If you are in Data Science, sooner or later, you will have to deal with a common problem — “rare” events! If the rate of occurrence of the predicted event is less than 5%, it is generally considered a rare event.

Why is this a problem? Because most machine learning algorithms assume that the classes are balanced, so we need to apply special techniques if the classes are not balanced, otherwise our predictions will not be accurate. I will discuss three techniques for dealing with rare events or imbalanced classes.

Recently I was working with historical Twitter data for a Disaster Management System. The goal of the system was to identify road closures during natural disasters based on live social media data.

In order to train my model, I gathered 8000 tweets during Hurricane Florence in September 2018. Using NLP techniques, I classified these tweets as a “road closure” tweet if it had specific information on road closures.

After cleaning and data wrangling, I had ~350 tweets classified as “road closure” and ~7600 tweets classified as non-road closure, i.e. minority class was only 4.6% of the observations.

After lemmatizing and tokenizing the words, I decided to fit a Logistic Regression model since it was a classification problem.

Metric

The first technique I used for predicting this rare event was to change the scoring metric.

Generally, we evaluate the performance of machine learning algorithms using predictive Accuracy. However, this is not appropriate when the classes are heavily imbalanced, because the costs of different types of errors vary significantly. In the case of a Disaster Management system, it is very important to predict true road closures with a high level of accuracy, so that emergency responders don’t get stuck due to a False Positive prediction, i.e. model predicting an open road when the road is actually closed.

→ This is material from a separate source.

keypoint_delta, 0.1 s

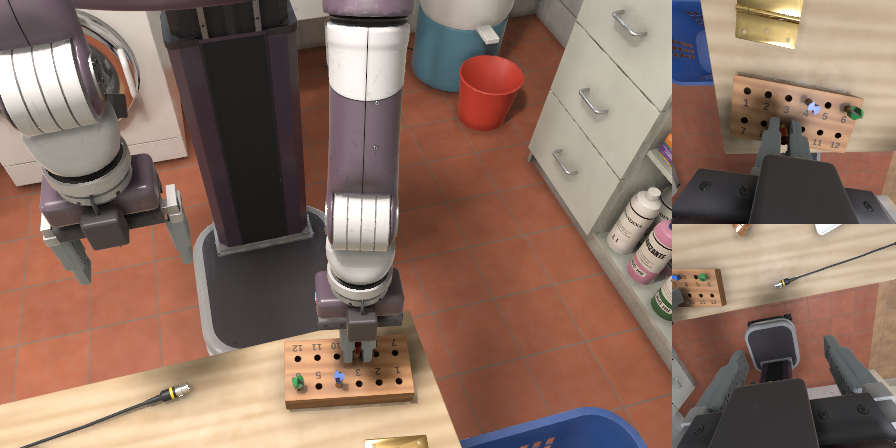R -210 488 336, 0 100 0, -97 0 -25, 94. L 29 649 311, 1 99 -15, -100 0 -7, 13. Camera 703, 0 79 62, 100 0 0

So, instead of measuring Accuracy, I measured the ROC AUC score, as that would minimize False Positives.

The ROC AUC score for the Logistic Regression model was 0.80. But more importantly, out of 87 Total Positives, the model predicted 33 False Positives, which was very high.

Model

To improve upon the results of Logistic Regression, I tried boosting — another technique for handling imbalanced classes.

There are many boosting techniques available in Machine Learning. I used Gradient Boosting, which in very simplistic terms, over-weights the weak learners (observations that are difficult to classify), and under-weights the strong learners, while optimizing a user-specified loss function.

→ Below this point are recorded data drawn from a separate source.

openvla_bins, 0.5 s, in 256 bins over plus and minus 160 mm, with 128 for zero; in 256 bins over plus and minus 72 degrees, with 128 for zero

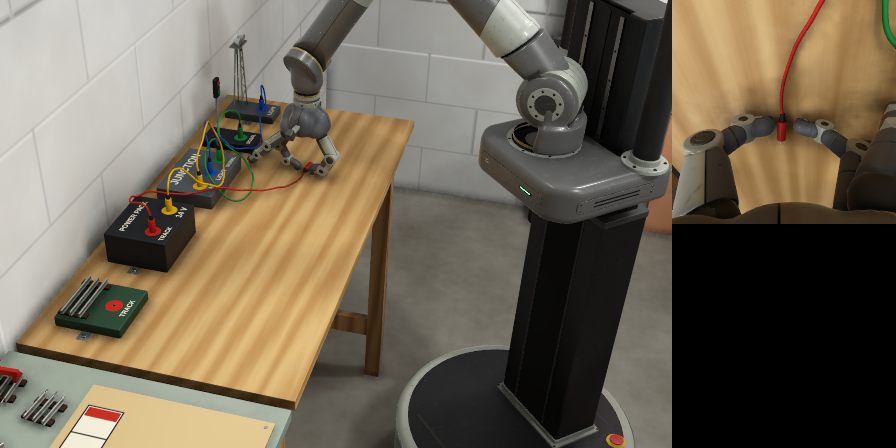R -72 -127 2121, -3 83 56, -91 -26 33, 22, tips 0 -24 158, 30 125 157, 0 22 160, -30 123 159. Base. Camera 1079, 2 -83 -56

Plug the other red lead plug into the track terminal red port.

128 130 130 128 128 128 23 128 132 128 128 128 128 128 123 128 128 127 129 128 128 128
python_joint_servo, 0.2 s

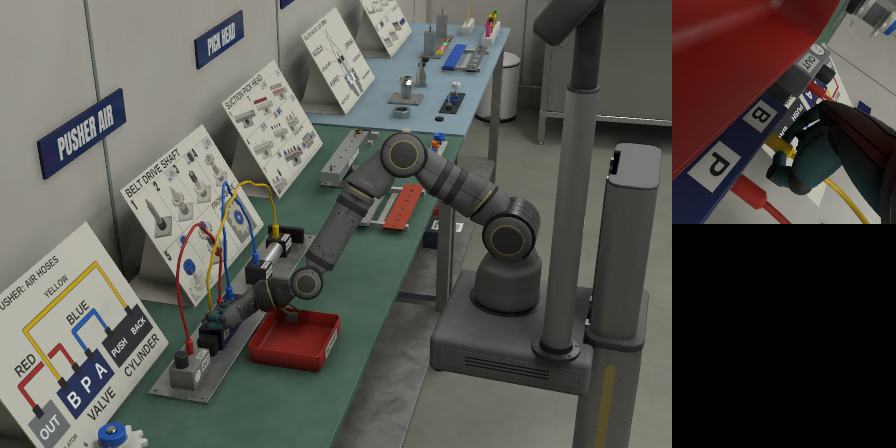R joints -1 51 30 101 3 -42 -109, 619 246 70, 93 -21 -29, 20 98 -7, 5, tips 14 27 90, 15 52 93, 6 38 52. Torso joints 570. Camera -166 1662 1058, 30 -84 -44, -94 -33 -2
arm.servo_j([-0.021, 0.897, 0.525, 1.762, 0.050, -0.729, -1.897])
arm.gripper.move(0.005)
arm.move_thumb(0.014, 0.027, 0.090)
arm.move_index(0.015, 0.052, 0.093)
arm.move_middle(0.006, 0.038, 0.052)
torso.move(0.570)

By doing this, my ROC AUC score jumped from 0.80 to 0.90, and I was able to reduce my False Positives by 45% to 17, which was a significant improvement over Logistic Regression.

Over-sampling

Another technique for handling imbalanced classes is SMOTE (Synthetic Minority Over-Sampling Technique), which is an over-sampling technique that generates synthetic samples for the minority class.

By applying SMOTE to my imbalanced data, and then using Gradient Boosting, the new ROC AUC score increased to 0.96, and I was able to reduce the False Positives to from the original 33 down to 7, and had an almost perfect ROC curve.

These are by no means the only techniques available to deal with rare events. However, I stopped here as another modeling tip that I have picked up over time is to not over-tweak the model - it becomes a case of diminishing returns!

--

--